I see so many women now going to work, including me. Now, I’m not married yet but I do have a responsibility towards my home (parents) and my partner. Going to work shouldn’t mean a man has to take care of home and children. A man’s responsibility lies in providing for his woman and children, in protecting the family. We all have faced it, men aren’t built for it, they pretty much suck at it. Occasionally, your man might whip up the most amazing candlelit dinner for you but he won’t be able to do it everyday with keeping his sanity intact. That’s where we come in. A woman doesn’t become a lesser part of a relationship if she decides to work and take care of her home. And certainly, she gains so much of my respect if she stays home and takes care of everyone. Providing food and comfort to the family each day, everyday takes immense courage. Just making food thrice a day for a week put me out of all my energy, I don’t know how my mother does it. My man doesn’t become a wimp in the relationship if he agrees to take care of the house and I don’t get any leverage on him. My man won’t be downtrodden if he likes giving me a foot massage after the end of a day at work and I’m not his slave if I return the favor. If my partner is supportive of the things I do, it doesn’t befall on me to act irresponsibly just because “he has given me the freedom”. If I work, it would be my responsibility to come back home to him each night, no clauses there. It would always be my responsibility to give him a shoulder for support and strength because a man always looks up to his woman.
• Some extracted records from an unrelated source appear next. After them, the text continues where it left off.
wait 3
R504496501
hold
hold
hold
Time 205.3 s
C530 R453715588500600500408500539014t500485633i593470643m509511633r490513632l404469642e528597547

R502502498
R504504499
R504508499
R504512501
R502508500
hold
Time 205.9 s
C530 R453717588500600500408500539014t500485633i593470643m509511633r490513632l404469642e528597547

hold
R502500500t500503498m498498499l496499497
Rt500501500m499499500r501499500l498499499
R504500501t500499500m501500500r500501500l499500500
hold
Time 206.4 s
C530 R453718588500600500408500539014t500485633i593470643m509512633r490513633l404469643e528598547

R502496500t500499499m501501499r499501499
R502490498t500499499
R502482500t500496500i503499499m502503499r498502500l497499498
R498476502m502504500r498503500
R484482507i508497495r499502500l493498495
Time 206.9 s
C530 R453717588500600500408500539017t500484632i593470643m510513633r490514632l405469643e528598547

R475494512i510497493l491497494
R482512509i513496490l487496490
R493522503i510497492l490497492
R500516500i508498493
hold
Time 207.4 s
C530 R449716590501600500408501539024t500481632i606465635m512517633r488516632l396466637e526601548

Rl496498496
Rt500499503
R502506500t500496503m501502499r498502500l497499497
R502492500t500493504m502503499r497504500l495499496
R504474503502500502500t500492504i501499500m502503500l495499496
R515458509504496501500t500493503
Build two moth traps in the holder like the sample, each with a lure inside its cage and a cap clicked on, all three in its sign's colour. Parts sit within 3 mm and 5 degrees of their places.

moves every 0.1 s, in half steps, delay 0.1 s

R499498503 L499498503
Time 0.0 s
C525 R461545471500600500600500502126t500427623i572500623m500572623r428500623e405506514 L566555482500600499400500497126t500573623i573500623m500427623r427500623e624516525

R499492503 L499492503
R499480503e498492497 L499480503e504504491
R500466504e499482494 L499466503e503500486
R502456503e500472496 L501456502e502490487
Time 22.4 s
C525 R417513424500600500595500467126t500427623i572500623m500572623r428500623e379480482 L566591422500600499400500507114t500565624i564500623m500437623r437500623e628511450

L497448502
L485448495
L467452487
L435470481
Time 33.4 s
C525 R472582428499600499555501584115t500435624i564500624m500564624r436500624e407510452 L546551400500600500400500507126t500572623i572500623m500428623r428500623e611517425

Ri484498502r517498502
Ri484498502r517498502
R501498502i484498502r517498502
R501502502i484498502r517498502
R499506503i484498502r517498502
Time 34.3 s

Look at us Indian women. We do so much ourselves, it’s hard to even think anyone in this world does so much. We have a billion roles to play, and this is not the time to nit pick about International Women’s Day on the 8th of March. We need to rise for our kind, we need to shine for our children and for the men who support us. It would be a pointless world without men lifting us into the roles we have always been picked to play. We as women have 365 days to celebrate Women’s Day, it’s only a matter of time we recognise this fact. Feminism shouldn’t be hated by men because it has only entailed our kind either going nude or reverse hating men. I am not saying even in the slightest bit that women have not worked towards the betterment of women. Everyone has. But I urge all of you to be responsible. We need men to rise for us as our equals, not above or beneath. Don’t victimise yourself; don’t ask for a seat in the metro but go on ahead to talk shit about men not doing anything and being useless pigs. Beyond all jobs and daily lives that we live, our primary purpose is to love. And love we shall.